Dentro do universo dos 60,6 milhões de participantes ativos, ocorre uma clara substituição de veículos. A caderneta de poupança mantém a liderança em volume de adeptos, mas sua predominância recuou de 75% para 61% em cinco anos. Esse movimento foi integralmente absorvido por títulos de renda fixa privada, como o CDB (Certificado de Depósito Bancário) e letras de crédito, cuja adoção mais que dobrou, pulando de 8% para 20%. As carteiras de fundos de investimentos também ganharam tração, evoluindo de 9% para 14%.

A infraestrutura de acesso acompanha essa diversificação. As plataformas digitais já processam 63% das ordens de aplicação, superando amplamente os 49% de 2021. Em contrapartida, a ida presencial a agências bancárias despencou de 43% para 32%. Uma novidade relevante da edição atual é a penetração de assistentes baseados em IA para pesquisa de produtos financeiros, já utilizados por 9% dos investidores, fatia que já supera tradicionalmente redes sociais como Facebook, TikTok e rádios.

Intenções para 2026: entre a Expectativa e o Viés

O modelo aponta um crescimento potencial de 8,7 milhões de novos participantes no próximo ciclo. Segundo a projeção, 23,2 milhões de não investidores sinalizam disposição para iniciar aplicações em 2026. No entanto, esse fluxo bruto positivo convive com uma saída estimada de 14,5 milhões de aplicadores atuais que manifestam intenção de encerrar operações. A própria Anbima ressalva a leitura desses números, alertando para a tendência estatística de superestimação nas declarações de intenção, o que exige cautela na extrapolação dos dados para o mercado primário.

O que isso significa para o investidor

A ampliação da base de 60,6 milhões de clientes altera a dinâmica de oferta e demanda por ativos.

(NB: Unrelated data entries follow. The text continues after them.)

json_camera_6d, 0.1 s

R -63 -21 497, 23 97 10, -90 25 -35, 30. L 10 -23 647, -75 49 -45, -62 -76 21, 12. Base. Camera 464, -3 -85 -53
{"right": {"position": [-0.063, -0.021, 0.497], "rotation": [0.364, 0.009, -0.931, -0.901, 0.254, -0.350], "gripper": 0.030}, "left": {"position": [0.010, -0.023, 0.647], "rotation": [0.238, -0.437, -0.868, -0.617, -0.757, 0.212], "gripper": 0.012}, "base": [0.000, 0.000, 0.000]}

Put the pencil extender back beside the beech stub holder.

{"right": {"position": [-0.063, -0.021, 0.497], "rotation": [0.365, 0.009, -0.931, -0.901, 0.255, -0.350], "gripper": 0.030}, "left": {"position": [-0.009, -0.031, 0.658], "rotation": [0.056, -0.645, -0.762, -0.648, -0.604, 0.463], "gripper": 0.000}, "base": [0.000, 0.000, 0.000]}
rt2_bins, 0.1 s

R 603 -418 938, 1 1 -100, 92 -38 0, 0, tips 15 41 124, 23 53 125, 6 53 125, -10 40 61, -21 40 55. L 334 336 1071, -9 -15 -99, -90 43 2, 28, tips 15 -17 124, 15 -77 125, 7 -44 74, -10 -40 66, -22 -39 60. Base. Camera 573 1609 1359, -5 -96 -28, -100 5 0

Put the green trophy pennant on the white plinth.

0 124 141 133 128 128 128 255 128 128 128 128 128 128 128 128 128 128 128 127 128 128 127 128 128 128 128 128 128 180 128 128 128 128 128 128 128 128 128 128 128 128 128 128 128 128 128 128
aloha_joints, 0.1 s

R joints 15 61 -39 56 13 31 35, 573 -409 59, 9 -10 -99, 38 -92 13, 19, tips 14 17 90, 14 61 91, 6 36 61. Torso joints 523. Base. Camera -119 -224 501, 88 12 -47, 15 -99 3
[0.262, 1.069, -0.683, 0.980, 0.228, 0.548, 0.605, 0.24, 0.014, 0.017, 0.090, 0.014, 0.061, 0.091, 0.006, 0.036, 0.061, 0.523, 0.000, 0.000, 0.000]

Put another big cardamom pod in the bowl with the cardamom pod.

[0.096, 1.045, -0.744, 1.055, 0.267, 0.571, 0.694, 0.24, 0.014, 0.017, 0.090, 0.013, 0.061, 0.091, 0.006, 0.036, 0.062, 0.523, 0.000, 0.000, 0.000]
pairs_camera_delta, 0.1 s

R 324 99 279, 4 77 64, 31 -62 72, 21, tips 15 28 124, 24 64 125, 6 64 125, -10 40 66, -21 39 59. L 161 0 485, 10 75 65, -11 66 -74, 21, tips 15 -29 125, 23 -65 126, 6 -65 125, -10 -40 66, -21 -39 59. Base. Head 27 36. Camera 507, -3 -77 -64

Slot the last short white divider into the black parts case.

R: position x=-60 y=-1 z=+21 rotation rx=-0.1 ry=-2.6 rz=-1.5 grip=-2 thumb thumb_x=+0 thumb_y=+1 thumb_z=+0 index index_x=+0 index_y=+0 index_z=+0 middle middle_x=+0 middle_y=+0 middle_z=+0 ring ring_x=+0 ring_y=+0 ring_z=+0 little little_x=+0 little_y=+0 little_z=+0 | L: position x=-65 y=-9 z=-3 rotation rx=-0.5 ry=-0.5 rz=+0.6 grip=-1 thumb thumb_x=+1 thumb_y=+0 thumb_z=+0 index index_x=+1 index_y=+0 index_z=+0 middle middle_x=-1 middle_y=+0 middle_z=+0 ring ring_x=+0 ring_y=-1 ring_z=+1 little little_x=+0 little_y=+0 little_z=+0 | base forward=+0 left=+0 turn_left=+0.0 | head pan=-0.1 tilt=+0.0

O deslocamento de capital da caderneta para CDBs e letras de crédito demonstra uma busca por rentabilidade atrelada a índices como o CDI (Certificado de Depósito Interfinanceiro) e à curva de juros futuros, especialmente em um ambiente de taxa Selic elevada. Para o investidor pessoa física, isso sinaliza um mercado mais competitivo e com maior profundidade de liquidez, favorecendo a precificação de ativos de renda fixa. A digitalização massiva reduz custos de intermediação e amplia a transparência, mas também exige um filtro analítico rigoroso diante do excesso de informações, inclusive geradas por algoritmos.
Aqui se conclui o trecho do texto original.